You rely on your feet in order to get from one place to the other. It’s for this reason exactly why feeling numbness in them can be quite bothersome and oftentimes alarming.
This article well get you introduced to some of the common reasons for foot numbness, so don’t stop reading now.
In some instances, the problem may go away on its own after a while. There are cases, however, in which numbness in your feet can be blamed on a chronic health issue. More often than not, the problem may progress or worsen over time if it stems from a long-term disease unless its root cause is managed effectively.
Aside from numbness, it’s also very much possible for it to be accompanied by other sensations such as heaviness, weakness and tingling. It’s important to report all of the symptoms you are encountering to your doctor in order to help him or her identify the reason why your feet feel numb.
Let us now take a look at some of the things that can cause numbness in your feet:
Sometimes your feet can feel numb after crossing your legs, sitting or kneeling for a long time. There is no need to worry if apparently it is your posture that can be blamed for the problem — that numbness will go away as soon as unnecessary pressure on the nerves is eliminated and proper blood circulation to your lower extremities is reestablished.

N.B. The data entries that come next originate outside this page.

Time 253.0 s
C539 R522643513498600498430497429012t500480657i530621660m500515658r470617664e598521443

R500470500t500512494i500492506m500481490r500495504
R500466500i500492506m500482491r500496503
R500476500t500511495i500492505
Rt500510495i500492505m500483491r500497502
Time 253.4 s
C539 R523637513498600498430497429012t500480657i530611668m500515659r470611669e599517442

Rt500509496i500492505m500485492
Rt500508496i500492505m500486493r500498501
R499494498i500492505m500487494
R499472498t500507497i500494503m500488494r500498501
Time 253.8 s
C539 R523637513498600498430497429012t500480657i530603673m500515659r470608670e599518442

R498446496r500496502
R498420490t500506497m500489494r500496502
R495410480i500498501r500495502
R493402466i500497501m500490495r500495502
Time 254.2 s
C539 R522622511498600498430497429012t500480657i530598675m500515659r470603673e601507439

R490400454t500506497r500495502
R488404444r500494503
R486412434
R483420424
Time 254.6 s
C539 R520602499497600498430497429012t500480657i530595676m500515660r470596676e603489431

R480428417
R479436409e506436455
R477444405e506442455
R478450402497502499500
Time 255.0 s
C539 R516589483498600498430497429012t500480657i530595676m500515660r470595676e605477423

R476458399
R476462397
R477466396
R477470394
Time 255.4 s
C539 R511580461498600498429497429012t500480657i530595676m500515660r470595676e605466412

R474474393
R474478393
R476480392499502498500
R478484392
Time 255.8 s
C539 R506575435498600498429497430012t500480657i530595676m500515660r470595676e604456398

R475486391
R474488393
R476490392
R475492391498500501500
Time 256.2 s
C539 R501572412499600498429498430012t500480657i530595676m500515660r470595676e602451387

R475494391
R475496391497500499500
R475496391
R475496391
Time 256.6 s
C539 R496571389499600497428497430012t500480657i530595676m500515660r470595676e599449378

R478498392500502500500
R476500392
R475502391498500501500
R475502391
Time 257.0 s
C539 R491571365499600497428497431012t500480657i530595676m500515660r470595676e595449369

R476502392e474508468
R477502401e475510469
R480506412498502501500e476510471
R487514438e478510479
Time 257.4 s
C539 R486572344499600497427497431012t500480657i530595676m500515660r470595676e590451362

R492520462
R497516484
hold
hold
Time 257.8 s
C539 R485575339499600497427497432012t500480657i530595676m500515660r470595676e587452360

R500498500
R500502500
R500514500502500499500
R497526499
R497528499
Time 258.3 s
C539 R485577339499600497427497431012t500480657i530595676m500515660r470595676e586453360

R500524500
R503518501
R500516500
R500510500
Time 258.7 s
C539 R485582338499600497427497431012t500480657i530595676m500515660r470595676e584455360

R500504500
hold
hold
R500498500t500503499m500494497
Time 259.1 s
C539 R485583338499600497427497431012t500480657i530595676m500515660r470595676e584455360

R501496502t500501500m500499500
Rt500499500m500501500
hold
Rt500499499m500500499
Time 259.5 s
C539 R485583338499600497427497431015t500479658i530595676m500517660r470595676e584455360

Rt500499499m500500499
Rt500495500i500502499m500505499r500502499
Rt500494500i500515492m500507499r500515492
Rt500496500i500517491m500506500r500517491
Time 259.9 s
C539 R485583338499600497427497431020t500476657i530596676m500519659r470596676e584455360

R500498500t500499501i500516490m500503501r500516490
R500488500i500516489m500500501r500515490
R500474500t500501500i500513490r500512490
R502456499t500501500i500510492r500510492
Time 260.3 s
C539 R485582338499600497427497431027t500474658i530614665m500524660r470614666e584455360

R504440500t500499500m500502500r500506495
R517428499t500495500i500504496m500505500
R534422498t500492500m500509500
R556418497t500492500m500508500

Are you fond of wearing tight shoes for the sake of looking trendy? Then you can hold that desire of yours to become a head-turner accountable for your foot numbness.
One very common cause of numbness in the feet that comes into being often is diabetes. Such is due to the fact that poor management of blood sugar levels can wreak havoc on the peripheral nerves, or nerves that are outside of the brain and spine such as those that are situated in your lower extremities.
Needless to say, it’s of utmost importance for you to put your diabetes under control by taking your medications and following the lifestyle and dietary changes your doctor recommends.
Short for peripheral artery disease, PAD is characterized by poor blood circulation to the legs and feet. More often than not, the blame can be placed on the narrowing of the arteries as a result of accumulation of plaque in them. Foot numbness, which is oftentimes accompanied by pain and cramping, is commonly experienced when walking or taking the stairs. The symptoms typically subside a few minutes after resting.
Treatment for PAD often includes administration of anti-clotting or cholesterol-lowering drugs. Doing some dietary and lifestyle changes such as quitting smoking and eliminating excess weight is also part of the treatment plan.
Speaking of lifestyle, individuals who consume alcoholic beverages in excessive amounts are at high risk of experiencing numbness in their feet. That’s because too much alcohol can lead to a deficiency in B vitamins, and this is something that can cause damage to the peripheral nerves.
It goes without saying that consuming alcohol in great moderation is a step that has to be taken if foot numbness is due to alcoholism. Opting for a diet that’s high in B vitamins or supplementing with vitamins B1, B6 and B12 is a good idea.
There are a few other things that can cause your feet to feel numb, and they can range anywhere from fibromyalgia, multiple sclerosis to the presence of abnormal growths such as tumors. Definitely, you should step foot inside the office or clinic of a doctor if you are experiencing foot numbness and it’s already keeping you from having a productive day.